I.e. we need a way for ssh to access/unlock its keys when we're not physically sitting in front of the terminal (i.e. via cron) so when the machine first boots we manually create a socket for the backup jobs to use.
Note: the ssh key file actually lives on the encrypted RAID device too, so no disk decryption? Then no ssh key.
The Makefile invokes rsync for the backup transfers, which means you'll need to setup the destination machines to permit ssh access. This typically means putting your public key (obtained with: ssh-keygen -y -f ~/.ssh/id_ed25519) into the remote host's ~/.ssh/authorized_keys file.
Btw if you want to see what the offsite backup appliance looks like - and you'd better get ready to mask the interplanetary level of surprise you're about to feel - it's also a Raspberry Pi. But with a single disk attached. It lives in a cupboard at another person's house, quietly siphoning their wifi. But don't worry they totally know about it.

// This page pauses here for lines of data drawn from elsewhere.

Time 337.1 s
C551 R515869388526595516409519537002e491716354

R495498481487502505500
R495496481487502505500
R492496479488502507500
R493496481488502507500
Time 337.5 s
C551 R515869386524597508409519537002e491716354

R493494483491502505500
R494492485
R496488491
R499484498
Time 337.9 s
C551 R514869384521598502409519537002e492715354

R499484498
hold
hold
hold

There's a script being managed by systemd that runs a little webserver on port 8080 of the backup server. It publishes a couple of bits of information:
a) whether the RAID array is healthy, that is, are all four disks going ok, and
b) the total disk usage percent, have we filled up the array?

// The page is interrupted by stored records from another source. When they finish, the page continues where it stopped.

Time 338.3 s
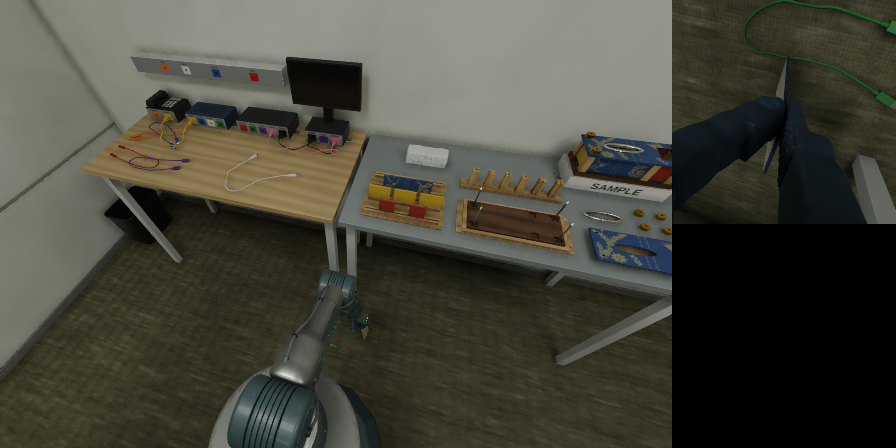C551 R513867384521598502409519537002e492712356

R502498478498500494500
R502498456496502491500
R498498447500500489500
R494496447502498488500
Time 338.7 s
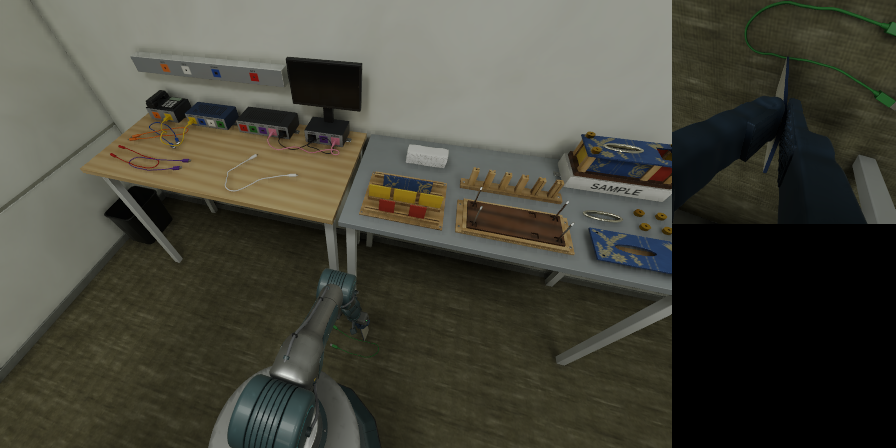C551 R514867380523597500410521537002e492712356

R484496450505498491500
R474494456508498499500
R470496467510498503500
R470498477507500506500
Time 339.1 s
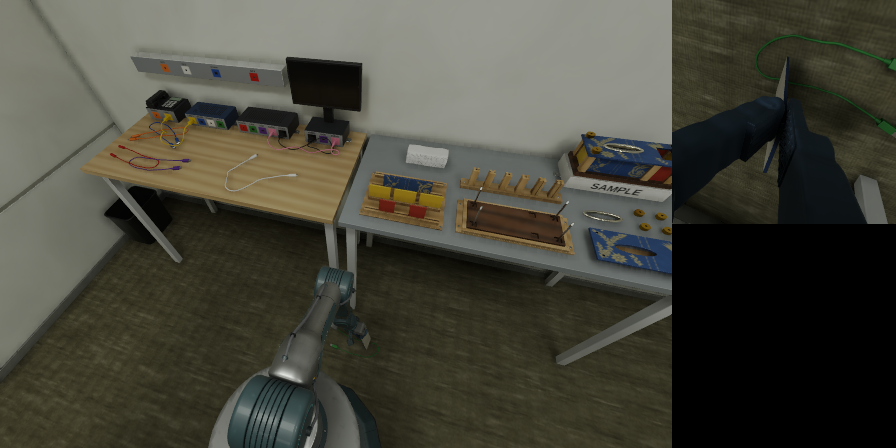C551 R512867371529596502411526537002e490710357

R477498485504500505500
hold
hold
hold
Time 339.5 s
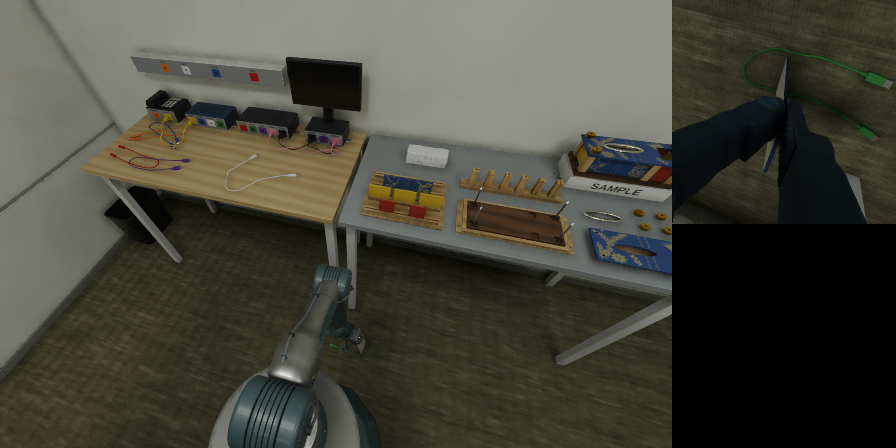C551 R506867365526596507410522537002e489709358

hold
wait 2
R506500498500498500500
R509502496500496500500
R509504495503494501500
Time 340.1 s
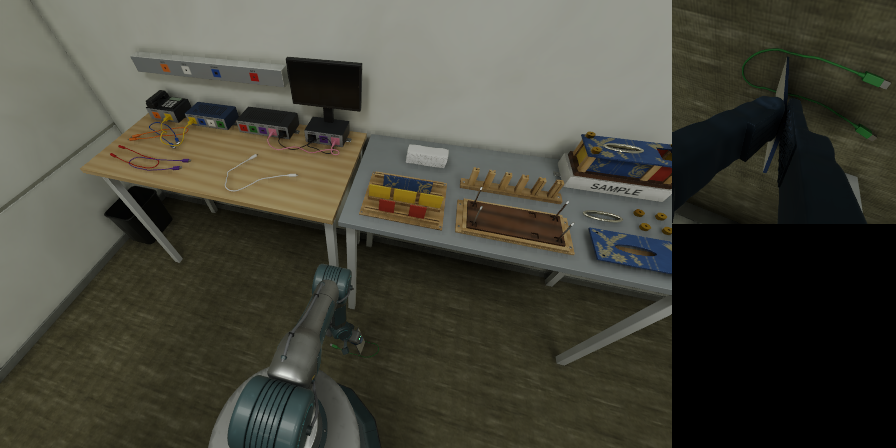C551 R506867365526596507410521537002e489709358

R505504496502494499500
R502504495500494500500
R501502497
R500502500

The relevant bits from the code basically serve the output of:
raid-info.py
if path == "/raidusage":
# Percentage of disk used on /mnt/nas
command = "df --output=pcent /mnt/nas | tail -1 | tr -d ' %'"
elif path == "/raidhealth":
# Healthy RAID if all disks are up (UUUU)

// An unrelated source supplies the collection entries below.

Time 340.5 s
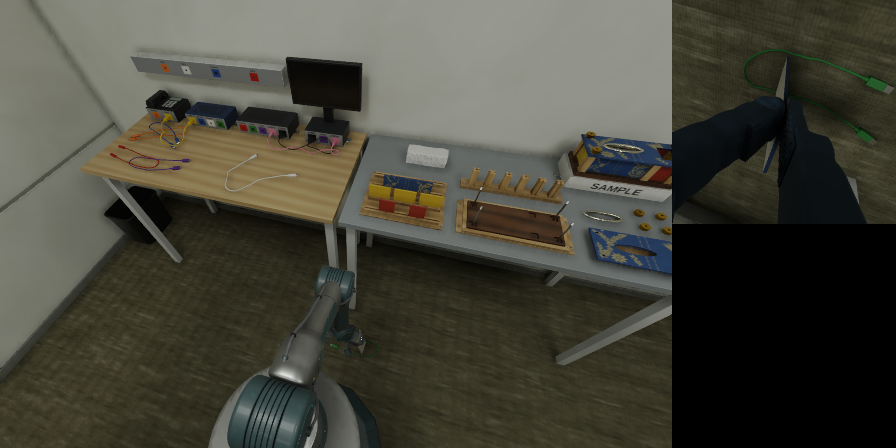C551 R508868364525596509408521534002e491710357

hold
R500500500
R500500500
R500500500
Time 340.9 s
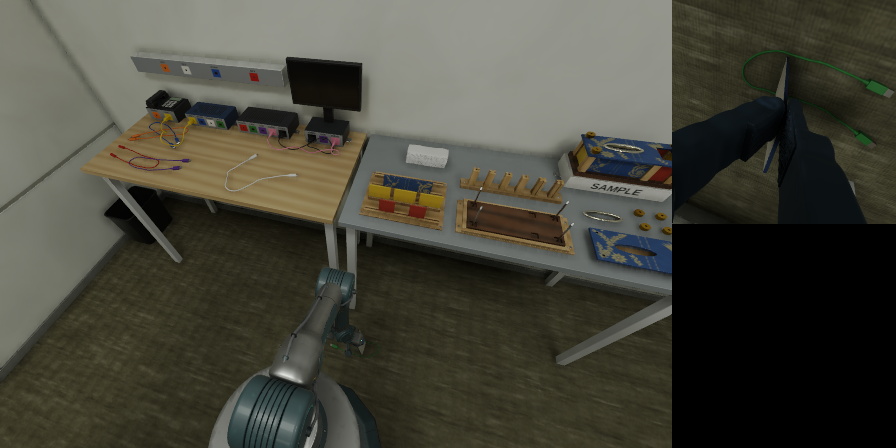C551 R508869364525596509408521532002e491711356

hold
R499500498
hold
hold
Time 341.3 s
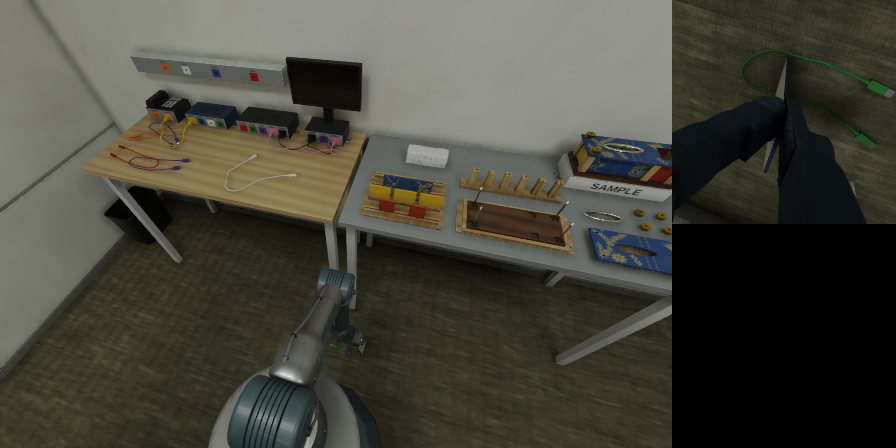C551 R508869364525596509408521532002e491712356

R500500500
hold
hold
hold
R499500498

command = "cat /proc/mdstat | head -3 | tail -1 | grep -q UUUU"
Then we've got a bit in our Home Assistant configuration that sets up
a couple of sensors:
configuration.yaml
sensor:
- platform: rest
resource: http://nas.lan/raidusage
name: raid_disk_usage
unit_of_measurement: "%"
state_class: measurement
binary_sensor:
- platform: rest
resource: http://nas.lan/raidhealth
name: check_raid
Once those are firing, it's a simple matter to jump into Home Assistant and create whatever
sort of a Dashboard and alerts/automations you like...
There are probably a couple of improvements loitering in the distance, it might be nice to put a case on the Pi, and maybe do some more advanced server monitoring of it (temperature at least) but for now it seems to be working very well - much like a ham and cheese toastie at 9:00pm. It'll do.
Btw I don't actually have a server named Rosie, I do however have temporary possession of this little monster of the same name:
Do not be fooled by her calm demeanor, for in that tiny body lies the heart of a wolf.